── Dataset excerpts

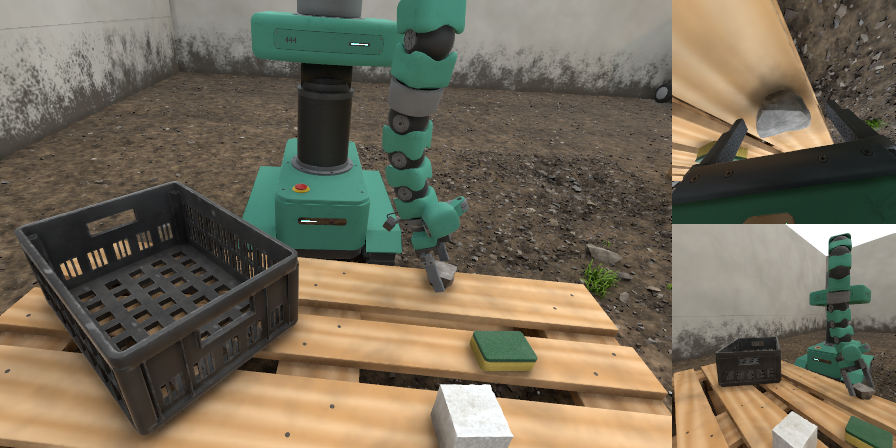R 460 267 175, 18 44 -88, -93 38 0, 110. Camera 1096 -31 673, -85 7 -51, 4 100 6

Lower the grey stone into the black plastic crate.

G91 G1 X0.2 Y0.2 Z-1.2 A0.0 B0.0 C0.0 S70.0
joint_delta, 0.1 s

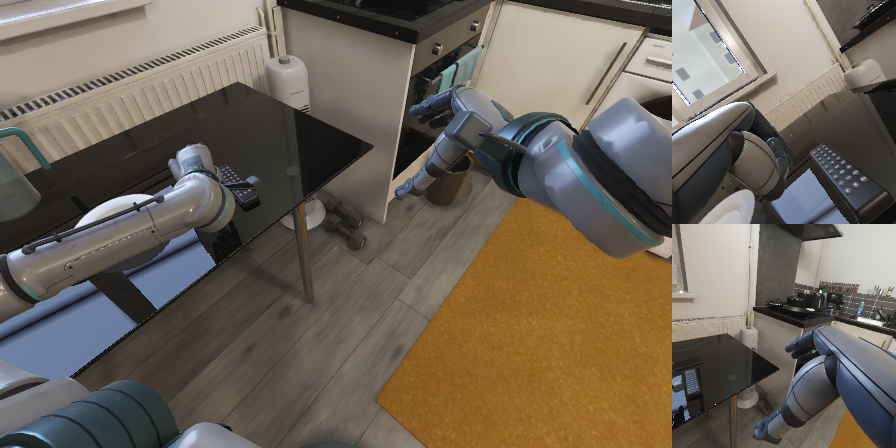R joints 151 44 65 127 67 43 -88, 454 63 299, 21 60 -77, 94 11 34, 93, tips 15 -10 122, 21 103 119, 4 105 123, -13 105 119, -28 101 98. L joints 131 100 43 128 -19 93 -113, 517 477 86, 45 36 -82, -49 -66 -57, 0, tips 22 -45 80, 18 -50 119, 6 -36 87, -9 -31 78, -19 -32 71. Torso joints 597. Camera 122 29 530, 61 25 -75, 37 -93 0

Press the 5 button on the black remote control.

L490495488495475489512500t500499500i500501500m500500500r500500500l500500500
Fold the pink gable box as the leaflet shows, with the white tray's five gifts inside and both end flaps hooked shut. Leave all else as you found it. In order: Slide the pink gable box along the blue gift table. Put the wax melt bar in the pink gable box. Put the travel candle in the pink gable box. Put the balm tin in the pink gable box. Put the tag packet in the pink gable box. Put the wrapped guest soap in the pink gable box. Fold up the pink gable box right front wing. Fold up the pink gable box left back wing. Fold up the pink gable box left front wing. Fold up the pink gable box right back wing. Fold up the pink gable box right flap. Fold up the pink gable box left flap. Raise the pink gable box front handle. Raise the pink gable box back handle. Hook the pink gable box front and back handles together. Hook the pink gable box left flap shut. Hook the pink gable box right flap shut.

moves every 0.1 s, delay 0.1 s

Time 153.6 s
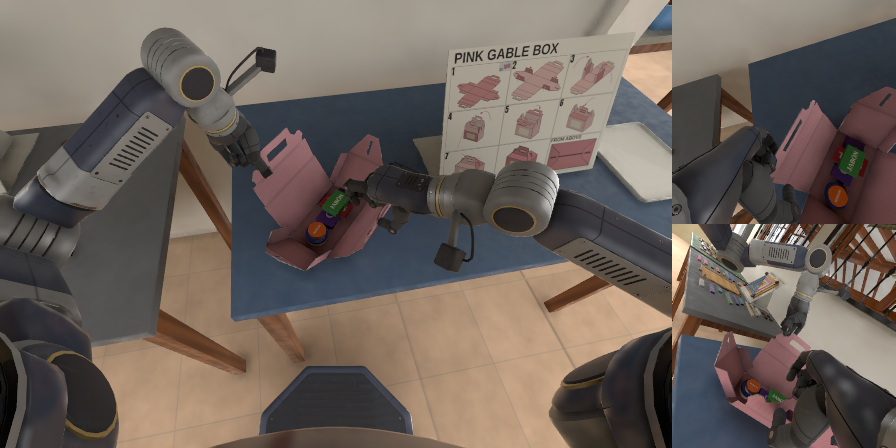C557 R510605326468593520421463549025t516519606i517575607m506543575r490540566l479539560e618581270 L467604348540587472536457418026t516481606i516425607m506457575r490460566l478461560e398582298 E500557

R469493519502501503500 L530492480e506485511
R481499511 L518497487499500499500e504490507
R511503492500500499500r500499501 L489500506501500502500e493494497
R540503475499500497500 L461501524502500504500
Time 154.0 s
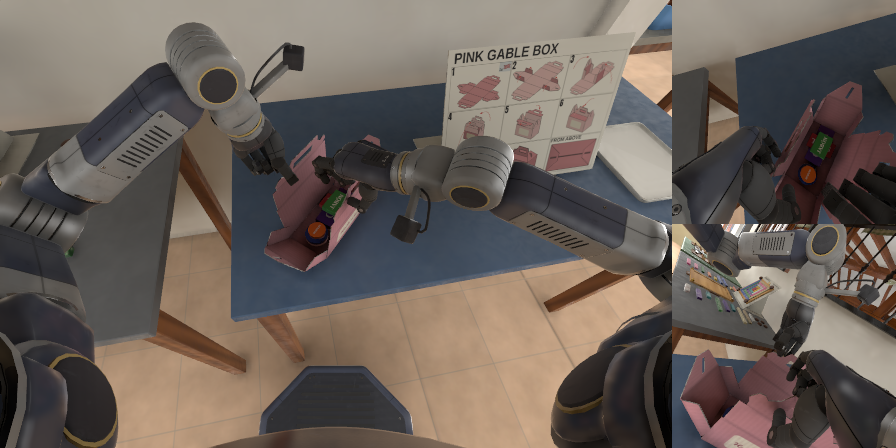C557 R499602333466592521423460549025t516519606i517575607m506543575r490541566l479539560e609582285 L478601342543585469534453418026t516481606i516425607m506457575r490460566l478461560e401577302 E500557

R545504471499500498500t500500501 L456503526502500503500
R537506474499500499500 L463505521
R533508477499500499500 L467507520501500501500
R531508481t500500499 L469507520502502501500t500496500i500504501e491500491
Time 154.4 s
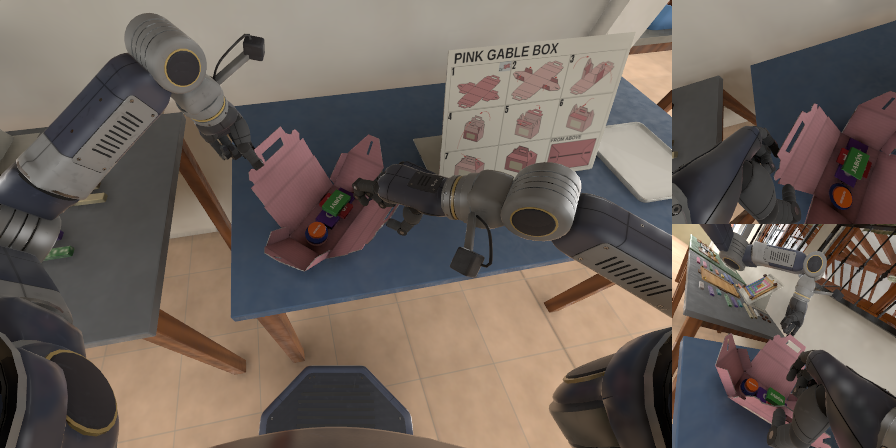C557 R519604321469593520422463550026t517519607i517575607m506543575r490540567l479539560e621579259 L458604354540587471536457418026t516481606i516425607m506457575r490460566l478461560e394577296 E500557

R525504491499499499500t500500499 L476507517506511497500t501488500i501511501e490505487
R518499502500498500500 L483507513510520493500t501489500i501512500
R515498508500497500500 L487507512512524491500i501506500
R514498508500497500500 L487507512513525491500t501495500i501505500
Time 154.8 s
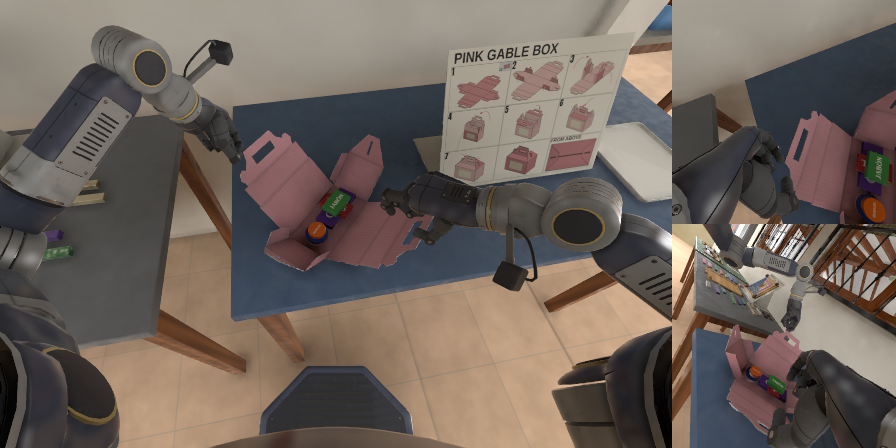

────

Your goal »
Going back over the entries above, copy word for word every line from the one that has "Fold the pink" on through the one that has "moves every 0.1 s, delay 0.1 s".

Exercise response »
Fold the pink gable box as the leaflet shows, with the white tray's five gifts inside and both end flaps hooked shut. Leave all else as you found it. In order: Slide the pink gable box along the blue gift table. Put the wax melt bar in the pink gable box. Put the travel candle in the pink gable box. Put the balm tin in the pink gable box. Put the tag packet in the pink gable box. Put the wrapped guest soap in the pink gable box. Fold up the pink gable box right front wing. Fold up the pink gable box left back wing. Fold up the pink gable box left front wing. Fold up the pink gable box right back wing. Fold up the pink gable box right flap. Fold up the pink gable box left flap. Raise the pink gable box front handle. Raise the pink gable box back handle. Hook the pink gable box front and back handles together. Hook the pink gable box left flap shut. Hook the pink gable box right flap shut.

moves every 0.1 s, delay 0.1 s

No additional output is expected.